С той минуты, когда Роберт и Микаэла заехали за ней, она знала — все будет складываться неимоверно трудно. Она не представляла себе, какой разговор состоялся между отцом и дочерью, но Микаэла была бледна как полотно, огромные глаза полны страдания. Выражение лица Роберта было Синтии знакомо — сверхчеловеческое напряжение, стремление не утратить власти над собой.
Ехали молча, и несколько раз у Синтии возникал почти непреодолимый порыв остановить машину и бежать прочь.

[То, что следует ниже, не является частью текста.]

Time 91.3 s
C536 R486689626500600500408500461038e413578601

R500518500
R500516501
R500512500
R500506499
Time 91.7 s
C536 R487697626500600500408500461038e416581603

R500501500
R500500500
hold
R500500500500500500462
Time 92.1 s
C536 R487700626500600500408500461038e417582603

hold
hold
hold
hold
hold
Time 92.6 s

Зачем мне усложнять свою жизнь из-за этих людей? — спрашивала она себя. — Безумие! У меня хватает своих забот и волнений.
По дороге в «Березы» Синтия украдкой разглядывала Микаэлу. Бедняжка выглядела потерянной, утратившей жизненные силы.

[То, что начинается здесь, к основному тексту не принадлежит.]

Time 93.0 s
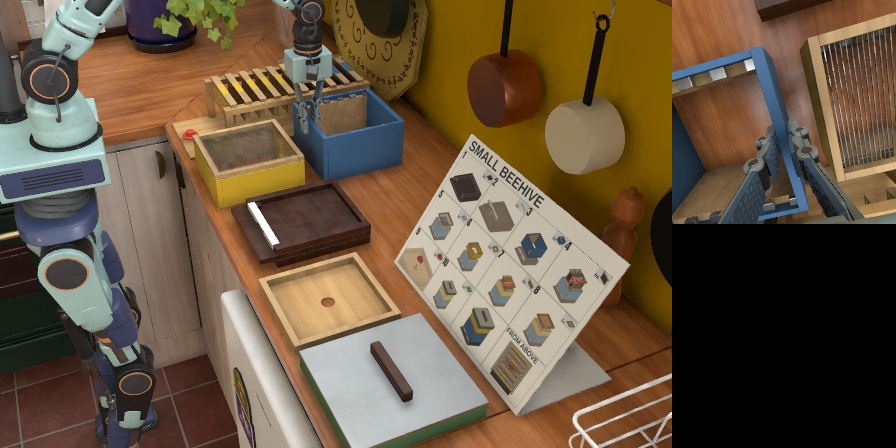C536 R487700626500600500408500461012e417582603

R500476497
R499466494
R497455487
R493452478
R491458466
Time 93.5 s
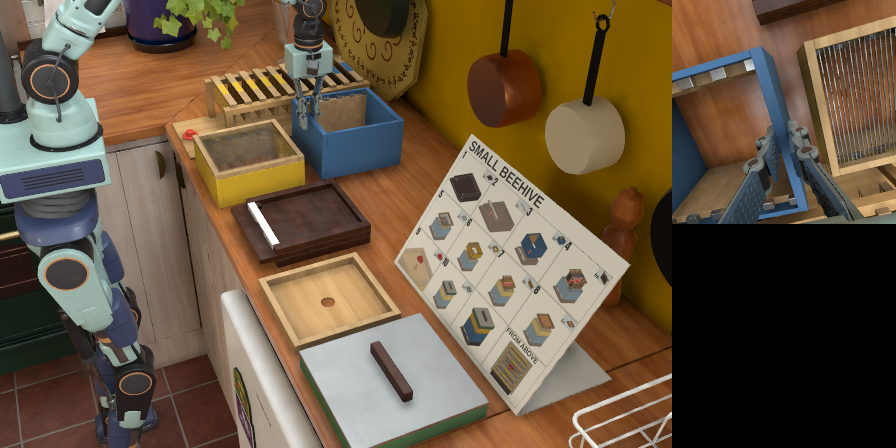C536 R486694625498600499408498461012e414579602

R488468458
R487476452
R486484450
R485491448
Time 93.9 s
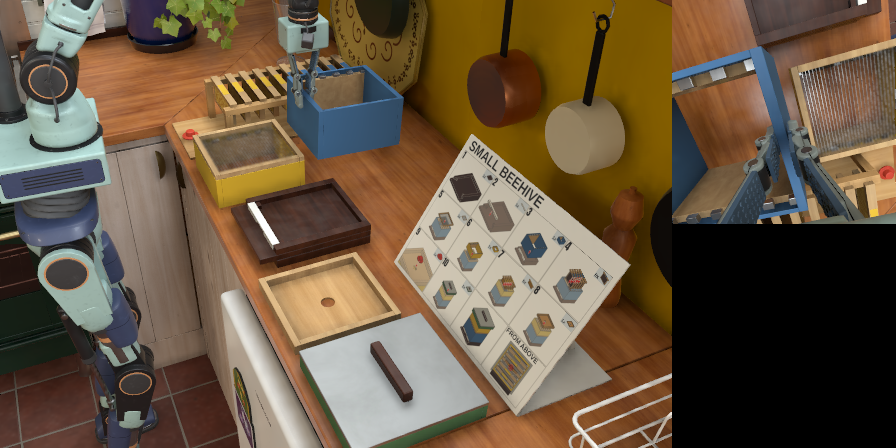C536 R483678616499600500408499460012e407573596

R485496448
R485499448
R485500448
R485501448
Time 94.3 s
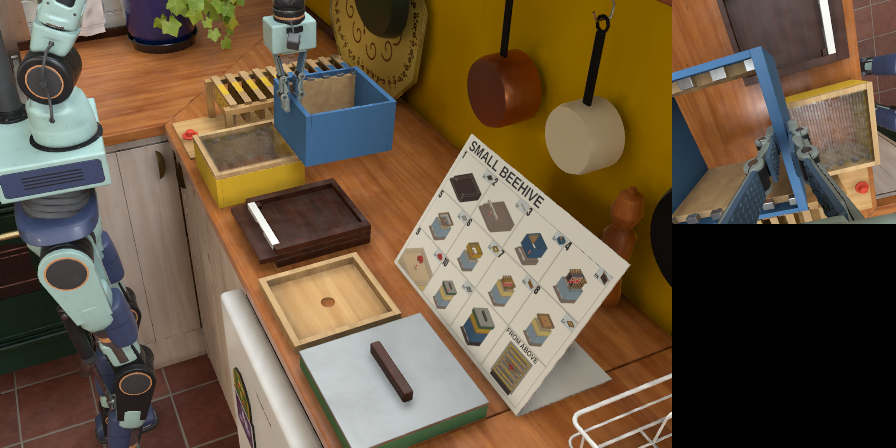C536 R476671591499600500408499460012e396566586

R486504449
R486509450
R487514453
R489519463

В последующие недели Синтия убедилась, какое непосильное бремя взвалила себе на плечи, согласившись выручить Роберта.
Микаэла бросалась из крайности в крайность. Полное безразличие, граничащее с бесчувствием, сменялось необузданными вспышками бурной деятельности. Она стала другой; теперь это была не юная девушка, а безутешно страдающая женщина. Иногда Синтия сомневалась, стоило ли разлучать ее с Хью Мартеном. Было ясно — это не девичье увлечение, не любовь к любви, исчезающая при разлуке с предметом обожания, а истинная страсть.
И Роберт изменился — изменился до такой степени, что Синтия порой мысленно вставала на его защиту, искала ему оправдания.

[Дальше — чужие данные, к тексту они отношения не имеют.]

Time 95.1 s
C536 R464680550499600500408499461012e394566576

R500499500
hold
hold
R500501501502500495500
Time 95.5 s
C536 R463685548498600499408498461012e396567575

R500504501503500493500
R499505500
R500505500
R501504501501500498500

Не один раз бросалось ей в глаза, как он ласков с Микаэлой, изо всех сил старается ее развлечь, развеселить, как он по отношению к ней держит себя в руках, готовый снести все, что угодно, вплоть до прямого вызова. Ведь Микаэла, поступавшая как женщина, когда речь шла о ее сердечных делах, была сущим ребенком в поведении, избалованным, непокорным.
Ей доставляло удовольствие куражиться над отцом и дерзить ему на людях — Синтия нередко ожидала вспышки гнева в ответ, негодующего замечания, когда по его взгляду было видно, как он взбешен, но он оставался неизменно ласковым, спокойным, ровным. Он не обсуждал с Синтией отношений между ним и Микаэлой; он просил лишь, чтобы Синтия не покидала их, словно само ее присутствие помогало и поддерживало его. И еще, чтобы она принимала участие в бесконечных развлечениях и увеселениях, которые устраивались для Микаэлы.
В «Березах» или у кого-нибудь в округе чуть ли не каждый вечер затевались танцы, пикники, поездки верхом на лошадях, в лодках по реке, скачки, теннис, вечеринки в честь кого и чего угодно. Дом был полон молодежи, смех и шумная болтовня от зари до зари. Каждую пятницу наезжала орава гостей.